Tolls primarily occur east of the Mississippi River and are not created to benefit the public but are used to privatize our road system. The I-5 tolls are purportedly considered now “to help fund the replacement” project.

People have short-term memory loss.

Under the Columbia River Crossing slogan, those who advocated for “studies and more studies” cost us at least $200 million. Then, officials overseeing the City of Vancouver preferred to focus on expanding the eastside, off of Interstate 205 (the Growth Management Act?), and repaint lines on local roads.

President Obama and his administration intended to expedite the bridge replacement plan and adopt some high-speed rail. It didn’t go anywhere. The Republican majority in Congress failed to move (bills sponsored by Obama’s White House) to jumpstart the economy necessitated by the excesses (boom or bust) caused by a relative handful through Wall Street.

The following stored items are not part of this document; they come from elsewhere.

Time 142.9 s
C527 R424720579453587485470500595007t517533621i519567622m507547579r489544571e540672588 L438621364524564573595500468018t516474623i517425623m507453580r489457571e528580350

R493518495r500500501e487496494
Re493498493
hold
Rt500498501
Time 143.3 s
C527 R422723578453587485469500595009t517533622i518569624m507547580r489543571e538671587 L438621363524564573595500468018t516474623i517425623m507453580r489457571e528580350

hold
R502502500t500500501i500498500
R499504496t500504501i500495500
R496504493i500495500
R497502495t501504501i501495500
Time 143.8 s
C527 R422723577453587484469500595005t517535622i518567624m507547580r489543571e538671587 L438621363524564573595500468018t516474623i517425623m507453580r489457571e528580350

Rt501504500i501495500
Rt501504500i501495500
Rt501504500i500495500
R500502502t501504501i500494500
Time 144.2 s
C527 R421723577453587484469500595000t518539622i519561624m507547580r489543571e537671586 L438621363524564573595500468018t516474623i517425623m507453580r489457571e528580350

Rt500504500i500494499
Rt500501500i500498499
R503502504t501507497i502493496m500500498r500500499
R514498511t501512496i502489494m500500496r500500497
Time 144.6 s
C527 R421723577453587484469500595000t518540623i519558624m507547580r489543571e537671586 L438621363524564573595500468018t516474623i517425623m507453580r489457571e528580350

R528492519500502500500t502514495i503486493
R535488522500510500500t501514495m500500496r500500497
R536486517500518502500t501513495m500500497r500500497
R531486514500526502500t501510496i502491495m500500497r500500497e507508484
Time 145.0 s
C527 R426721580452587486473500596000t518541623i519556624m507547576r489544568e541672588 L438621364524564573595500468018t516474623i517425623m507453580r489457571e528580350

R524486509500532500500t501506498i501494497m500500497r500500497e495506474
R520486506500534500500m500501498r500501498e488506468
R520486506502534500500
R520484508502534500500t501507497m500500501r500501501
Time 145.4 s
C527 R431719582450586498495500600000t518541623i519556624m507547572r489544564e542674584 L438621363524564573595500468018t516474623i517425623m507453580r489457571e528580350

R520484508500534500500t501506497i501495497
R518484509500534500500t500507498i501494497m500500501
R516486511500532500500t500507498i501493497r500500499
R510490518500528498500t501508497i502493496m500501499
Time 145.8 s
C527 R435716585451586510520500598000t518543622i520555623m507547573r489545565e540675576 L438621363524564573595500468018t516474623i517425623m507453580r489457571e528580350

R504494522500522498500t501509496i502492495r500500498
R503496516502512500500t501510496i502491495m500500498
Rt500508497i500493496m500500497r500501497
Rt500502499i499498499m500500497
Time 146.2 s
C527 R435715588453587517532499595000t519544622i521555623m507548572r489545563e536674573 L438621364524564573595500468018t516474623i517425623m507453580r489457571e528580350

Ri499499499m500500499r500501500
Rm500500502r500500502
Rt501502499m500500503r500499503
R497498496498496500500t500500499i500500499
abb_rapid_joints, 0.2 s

Former President Obama continued to try but remained hamstrung at the national level. By 2023, almost a decade after the Columbia River Crossing was nixed for want of funding, the I-5 bridge replacement received a $600 million grant from the U.S. Department of Transportation and another $1.5 billion from President Biden’s landmark investment in U.S. infrastructure. This is in addition to the funds added by Washington and Oregon state legislatures.



In 2011, the bridge replacement was estimated to cost $3.2 to $3.6 billion. Replacement costs continued to rise and are expected to range from $5 billion to $7 billion. Tolls should end when the cost of building the bridge is paid, and any public-private funding cooperatives shouldn’t create profit for the private sector solely. It should be a profit share to generate reinvestment by creating a National Infrastructure Bank, like Obama envisioned.

The public sector maintains control over our infrastructure. This bridge has already been paid for over the years; we all paid. Without the needless delays, a reasonable project to replace the bridge — for the priority reason, safety — should have been done by now and at half the cost. Creating a banking structure for (private) investment avoids conflict of interest to the fullest extent possible. The control of the funds remains public under the bank’s charter.